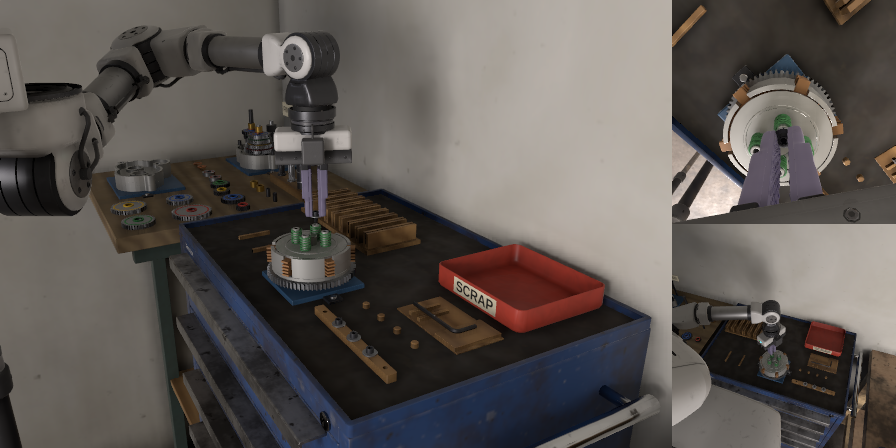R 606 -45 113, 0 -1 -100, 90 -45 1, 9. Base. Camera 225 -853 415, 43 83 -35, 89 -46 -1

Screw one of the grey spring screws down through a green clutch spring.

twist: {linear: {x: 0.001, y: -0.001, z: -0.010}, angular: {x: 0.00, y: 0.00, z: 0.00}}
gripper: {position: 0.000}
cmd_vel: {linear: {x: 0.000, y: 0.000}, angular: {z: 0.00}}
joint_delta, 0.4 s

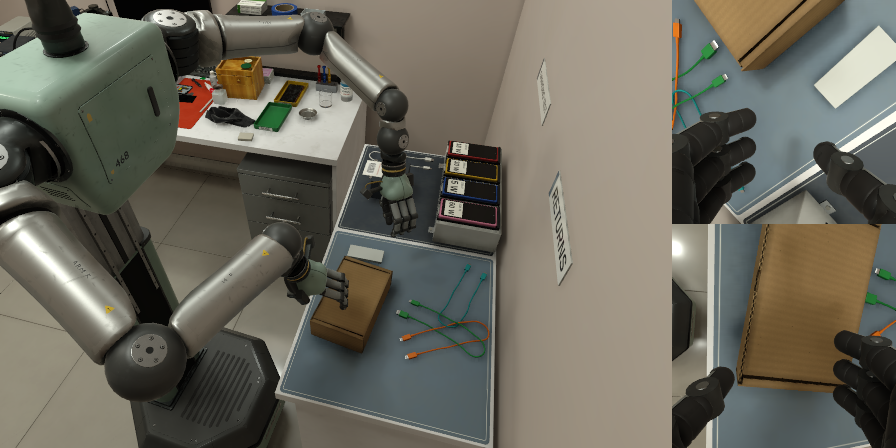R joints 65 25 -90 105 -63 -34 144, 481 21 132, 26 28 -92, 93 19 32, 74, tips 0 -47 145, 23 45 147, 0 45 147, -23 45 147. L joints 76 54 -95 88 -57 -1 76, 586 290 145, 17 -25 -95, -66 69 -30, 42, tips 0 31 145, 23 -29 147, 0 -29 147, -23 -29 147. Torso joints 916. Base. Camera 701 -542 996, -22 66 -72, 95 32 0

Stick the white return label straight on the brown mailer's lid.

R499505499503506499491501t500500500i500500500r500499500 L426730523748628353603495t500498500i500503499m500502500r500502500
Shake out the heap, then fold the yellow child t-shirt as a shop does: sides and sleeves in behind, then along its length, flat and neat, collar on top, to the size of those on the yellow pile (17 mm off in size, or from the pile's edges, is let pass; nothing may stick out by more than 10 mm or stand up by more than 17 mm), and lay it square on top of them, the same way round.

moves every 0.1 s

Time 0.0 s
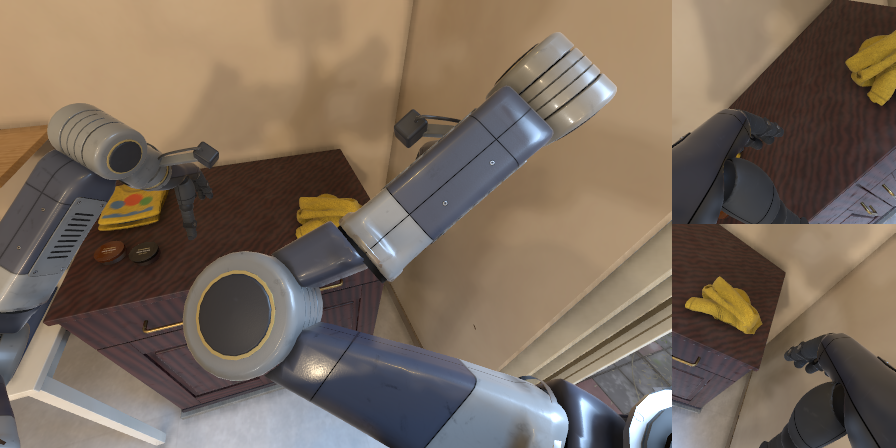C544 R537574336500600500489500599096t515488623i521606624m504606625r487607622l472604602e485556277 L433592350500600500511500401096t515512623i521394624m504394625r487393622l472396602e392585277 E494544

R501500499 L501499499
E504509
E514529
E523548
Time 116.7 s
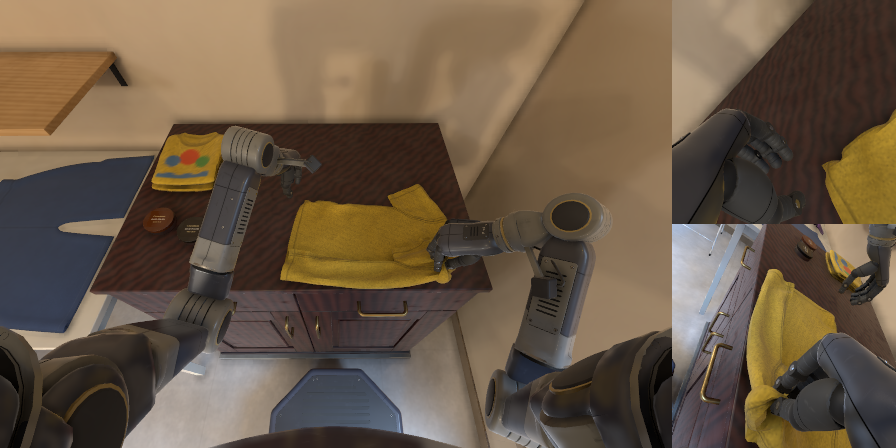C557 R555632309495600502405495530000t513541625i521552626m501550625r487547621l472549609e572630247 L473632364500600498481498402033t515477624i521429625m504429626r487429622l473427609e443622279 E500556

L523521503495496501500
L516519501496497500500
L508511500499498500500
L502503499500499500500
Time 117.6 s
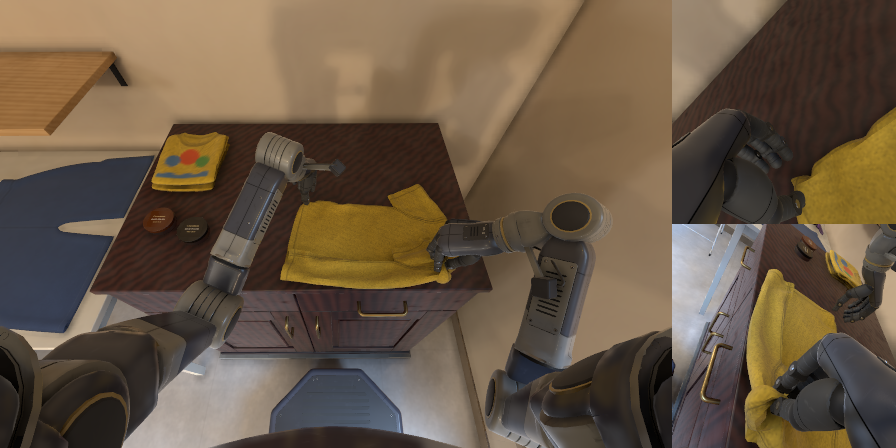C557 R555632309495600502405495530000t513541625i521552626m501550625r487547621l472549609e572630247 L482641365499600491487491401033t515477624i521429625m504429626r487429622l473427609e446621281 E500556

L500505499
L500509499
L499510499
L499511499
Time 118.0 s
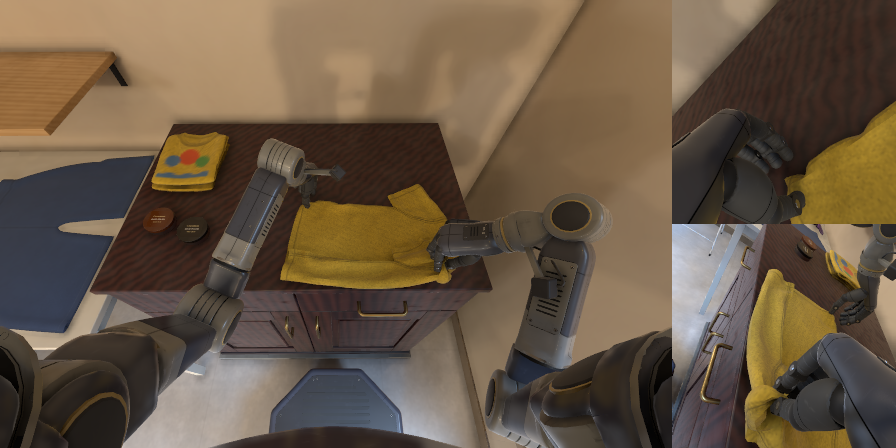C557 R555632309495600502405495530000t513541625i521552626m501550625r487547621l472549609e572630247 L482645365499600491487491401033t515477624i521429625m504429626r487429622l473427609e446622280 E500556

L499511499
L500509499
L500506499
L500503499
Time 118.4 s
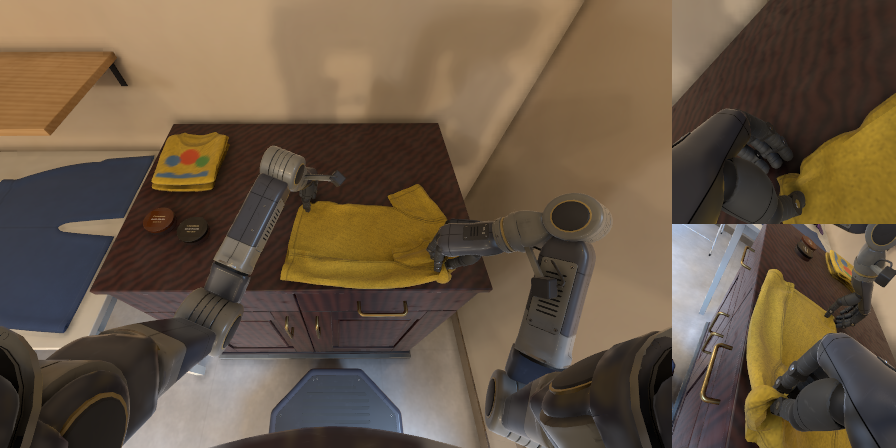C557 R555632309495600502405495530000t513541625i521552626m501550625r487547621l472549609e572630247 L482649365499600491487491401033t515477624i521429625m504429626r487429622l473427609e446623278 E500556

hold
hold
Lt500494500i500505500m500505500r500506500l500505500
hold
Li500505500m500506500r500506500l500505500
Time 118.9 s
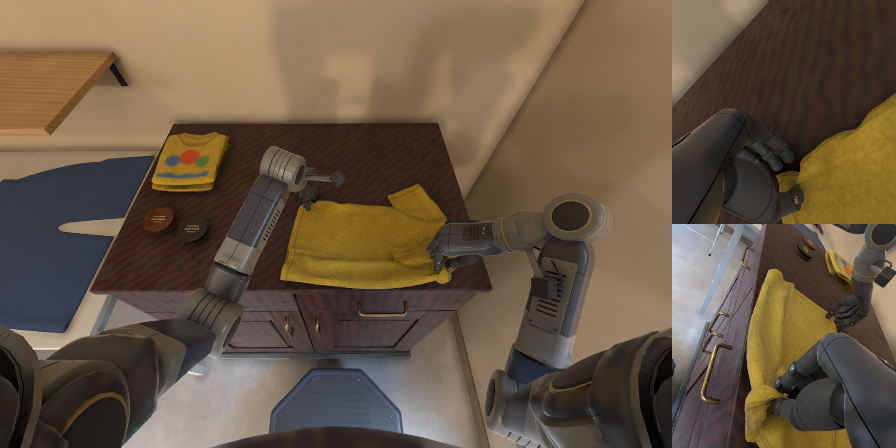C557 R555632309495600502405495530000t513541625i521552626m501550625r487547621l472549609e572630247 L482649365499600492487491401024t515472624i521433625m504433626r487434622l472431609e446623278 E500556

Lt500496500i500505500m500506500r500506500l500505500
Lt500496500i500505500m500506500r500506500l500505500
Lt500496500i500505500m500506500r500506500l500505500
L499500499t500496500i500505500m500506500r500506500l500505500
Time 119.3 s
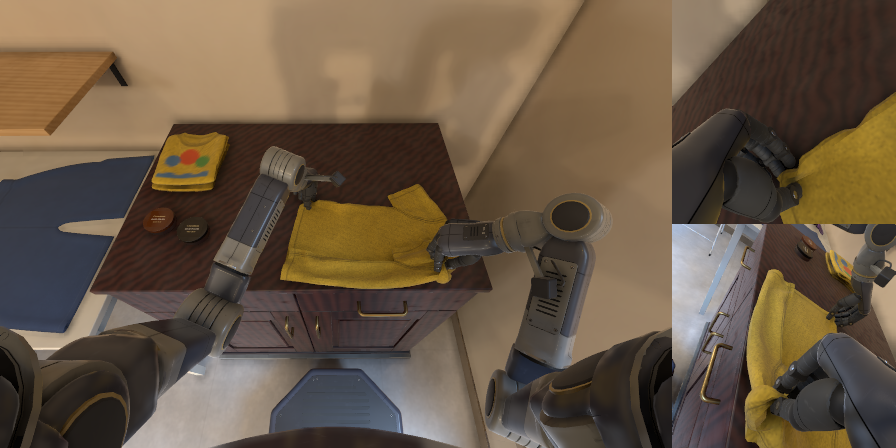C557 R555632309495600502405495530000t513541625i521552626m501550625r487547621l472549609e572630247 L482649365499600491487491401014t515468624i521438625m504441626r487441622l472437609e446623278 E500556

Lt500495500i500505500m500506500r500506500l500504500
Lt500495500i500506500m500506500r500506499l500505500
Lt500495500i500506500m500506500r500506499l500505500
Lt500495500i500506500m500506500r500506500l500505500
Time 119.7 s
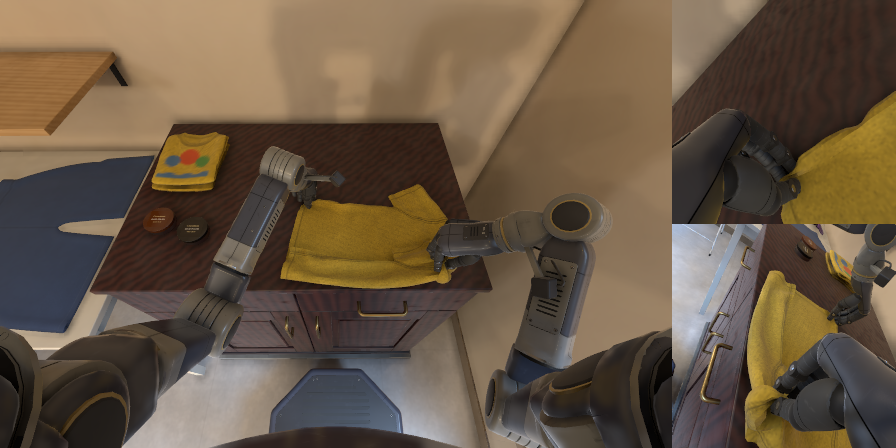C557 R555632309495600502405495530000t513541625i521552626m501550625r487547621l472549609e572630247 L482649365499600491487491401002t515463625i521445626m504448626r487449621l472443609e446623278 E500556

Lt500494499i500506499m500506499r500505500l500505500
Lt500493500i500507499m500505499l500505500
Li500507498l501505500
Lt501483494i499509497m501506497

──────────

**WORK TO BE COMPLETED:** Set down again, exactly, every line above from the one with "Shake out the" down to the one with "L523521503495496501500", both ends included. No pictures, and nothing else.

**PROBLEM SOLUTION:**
Shake out the heap, then fold the yellow child t-shirt as a shop does: sides and sleeves in behind, then along its length, flat and neat, collar on top, to the size of those on the yellow pile (17 mm off in size, or from the pile's edges, is let pass; nothing may stick out by more than 10 mm or stand up by more than 17 mm), and lay it square on top of them, the same way round.

moves every 0.1 s

Time 0.0 s
C544 R537574336500600500489500599096t515488623i521606624m504606625r487607622l472604602e485556277 L433592350500600500511500401096t515512623i521394624m504394625r487393622l472396602e392585277 E494544

R501500499 L501499499
E504509
E514529
E523548
Time 116.7 s
C557 R555632309495600502405495530000t513541625i521552626m501550625r487547621l472549609e572630247 L473632364500600498481498402033t515477624i521429625m504429626r487429622l473427609e443622279 E500556

L523521503495496501500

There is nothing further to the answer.